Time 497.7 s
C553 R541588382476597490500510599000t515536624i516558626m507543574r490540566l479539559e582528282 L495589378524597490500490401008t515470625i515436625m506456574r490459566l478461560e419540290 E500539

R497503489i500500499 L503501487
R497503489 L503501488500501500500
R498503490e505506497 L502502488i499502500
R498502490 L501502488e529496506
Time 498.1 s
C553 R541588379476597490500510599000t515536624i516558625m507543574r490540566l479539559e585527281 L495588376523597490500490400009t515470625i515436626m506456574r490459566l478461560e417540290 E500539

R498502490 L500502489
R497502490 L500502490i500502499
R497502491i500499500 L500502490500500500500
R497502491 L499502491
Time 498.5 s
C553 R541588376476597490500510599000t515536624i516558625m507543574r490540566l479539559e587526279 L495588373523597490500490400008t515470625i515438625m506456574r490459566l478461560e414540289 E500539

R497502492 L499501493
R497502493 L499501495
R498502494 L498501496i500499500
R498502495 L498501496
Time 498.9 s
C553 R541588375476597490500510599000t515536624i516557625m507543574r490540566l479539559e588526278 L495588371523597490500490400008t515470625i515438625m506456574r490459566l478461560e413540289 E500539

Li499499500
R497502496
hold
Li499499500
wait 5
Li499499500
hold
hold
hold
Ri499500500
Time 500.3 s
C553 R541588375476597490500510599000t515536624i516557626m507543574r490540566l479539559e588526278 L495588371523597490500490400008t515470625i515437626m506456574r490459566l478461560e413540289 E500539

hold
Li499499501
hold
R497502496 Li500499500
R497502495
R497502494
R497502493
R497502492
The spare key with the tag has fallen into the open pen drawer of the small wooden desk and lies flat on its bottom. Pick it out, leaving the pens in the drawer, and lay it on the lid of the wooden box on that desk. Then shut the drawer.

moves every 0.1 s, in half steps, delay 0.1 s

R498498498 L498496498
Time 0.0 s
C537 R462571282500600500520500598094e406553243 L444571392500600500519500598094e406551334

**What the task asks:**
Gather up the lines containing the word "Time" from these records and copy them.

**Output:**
Time 497.7 s
Time 498.1 s
Time 498.5 s
Time 498.9 s
Time 500.3 s
Time 0.0 s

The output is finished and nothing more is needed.